Now, let's put our newfound knowledge to the test and evaluate the options provided in the original problem. We’ve determined that the possible lengths for the third side (c) must fall within the range 6 < c < 18. This means that c has to be greater than 6 and less than 18. We'll go through each option and see if it aligns with this range.

• Option A: 12 < c < 6

  This option states that the length of the third side (c) must be greater than 12 and less than 6. This is immediately problematic because it's impossible for a number to be simultaneously greater than 12 and less than 6. These conditions are contradictory, so this option is incorrect. Think of it like trying to be taller than 6 feet and shorter than 5 feet at the same time – it just can't happen!

• Option B: -6 < c < -18

  This option suggests that the length of the third side falls between -6 and -18. We run into a major issue here because side lengths cannot be negative values. In geometry, lengths are always positive measurements. So, any option that includes negative values is not viable. Furthermore, just like in Option A, the conditions are contradictory. It’s impossible for a number to be greater than -18 and less than -6 at the same time. Therefore, this option is also incorrect.

• Option C: 6 < c < 18

  This option states that the length of the third side (c) must be greater than 6 and less than 18. Hey, that sounds familiar! This is exactly the range we determined using the Triangle Inequality Theorem. We figured out that the third side has to be longer than 6 units and shorter than 18 units for the triangle to be valid. This option perfectly matches our calculated range, making it the correct answer. So, after carefully analyzing the options and applying the Triangle Inequality Theorem, we've successfully identified the correct range for the third side. Let’s wrap things up and summarize our findings.
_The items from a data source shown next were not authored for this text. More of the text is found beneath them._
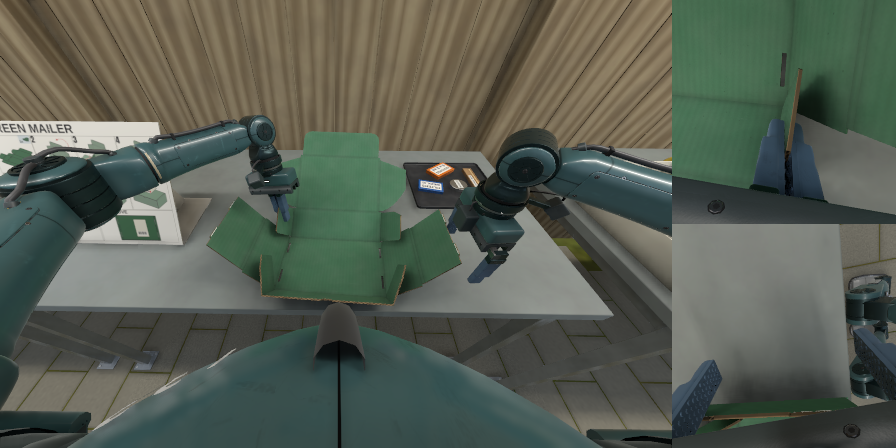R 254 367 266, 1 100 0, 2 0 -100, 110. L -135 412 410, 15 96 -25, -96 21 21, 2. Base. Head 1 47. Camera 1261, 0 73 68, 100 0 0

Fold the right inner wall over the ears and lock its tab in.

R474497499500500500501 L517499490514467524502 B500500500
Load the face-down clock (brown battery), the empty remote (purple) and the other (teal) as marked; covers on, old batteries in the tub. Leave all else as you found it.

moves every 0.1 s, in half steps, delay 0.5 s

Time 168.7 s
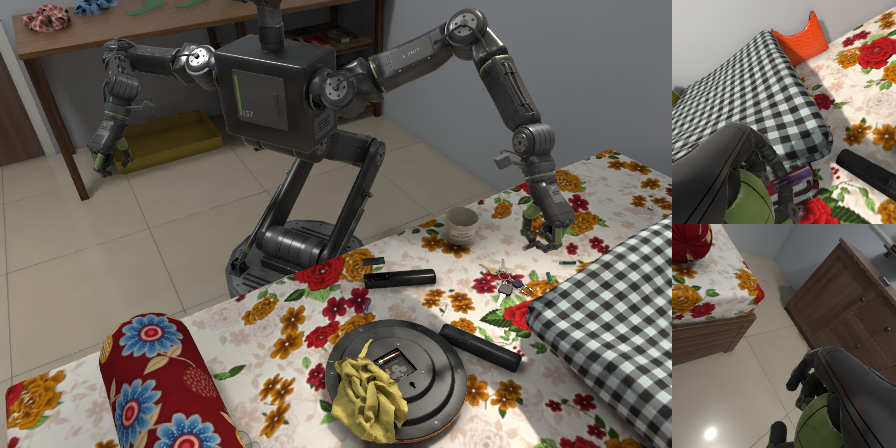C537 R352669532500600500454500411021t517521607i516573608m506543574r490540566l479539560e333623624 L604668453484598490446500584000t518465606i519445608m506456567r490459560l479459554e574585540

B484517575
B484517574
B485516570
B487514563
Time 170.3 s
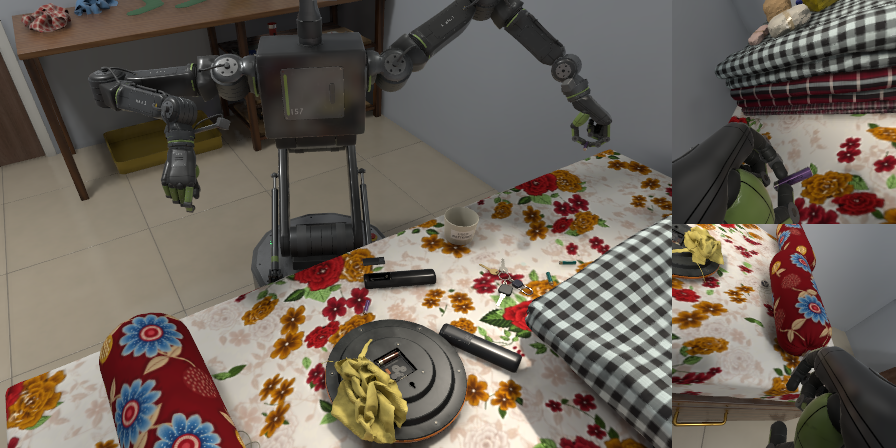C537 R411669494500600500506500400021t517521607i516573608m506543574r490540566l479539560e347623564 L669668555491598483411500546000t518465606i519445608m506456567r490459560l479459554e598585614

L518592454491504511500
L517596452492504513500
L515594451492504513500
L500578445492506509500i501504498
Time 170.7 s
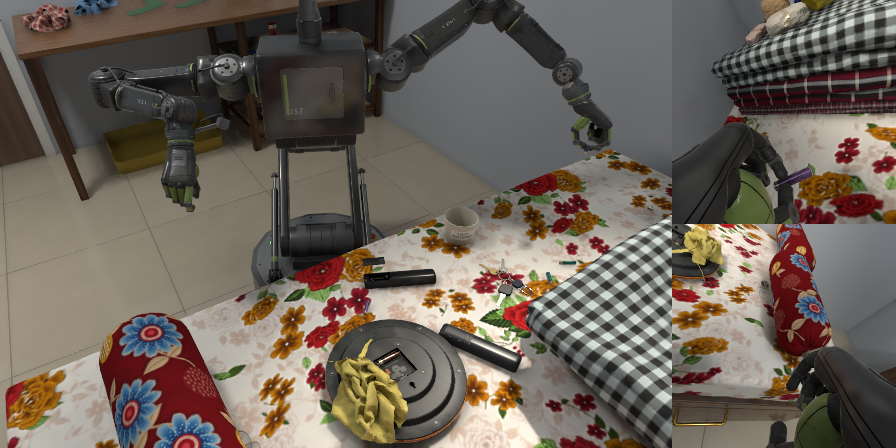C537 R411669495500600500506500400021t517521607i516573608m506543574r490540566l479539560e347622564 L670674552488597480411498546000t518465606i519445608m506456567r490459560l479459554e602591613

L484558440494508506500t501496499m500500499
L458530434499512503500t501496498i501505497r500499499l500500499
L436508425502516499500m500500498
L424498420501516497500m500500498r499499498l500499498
Conclusion: The Correct Range for the Third Side

Alright, guys, we've reached the finish line! Let's recap what we've accomplished in this geometrical journey. We started with a triangle that had two known sides, measuring 6 and 12 units. Our mission was to figure out the possible range of lengths for the third side. To do this, we dove headfirst into the Triangle Inequality Theorem, a fundamental principle in geometry that dictates the relationship between the sides of a triangle. This theorem states that the sum of the lengths of any two sides of a triangle must be greater than the length of the third side. We applied this theorem diligently, setting up inequalities for all possible combinations of sides. By doing so, we discovered two crucial conditions for the third side, which we called "c". First, we found that c must be less than 18 (c < 18), because the sum of the other two sides (6 and 12) is 18. Second, we determined that c must be greater than 6 (c > 6), because the sum of the third side and the side with length 6 must be greater than the side with length 12. Putting these two conditions together, we arrived at a compound inequality: 6 < c < 18. This means that the length of the third side must fall strictly between 6 and 18 units. It cannot be exactly 6 units, and it cannot be exactly 18 units – it has to be somewhere in between. Then, we turned our attention to the given options and evaluated each one against our calculated range. We quickly dismissed options A and B because they either presented contradictory conditions or included negative values for side lengths, which are not possible in geometry. Finally, we landed on option C, which perfectly matched our range of 6 < c < 18. This confirmed that option C correctly identifies the possible side lengths for the third side of the triangle. So, to summarize, the Triangle Inequality Theorem is a powerful tool for understanding the relationships between the sides of a triangle, and we've successfully used it to solve our problem. We've not only found the correct answer but also gained a deeper understanding of how triangles work. Keep this theorem in your mathematical toolkit, and you'll be well-equipped to tackle similar problems in the future!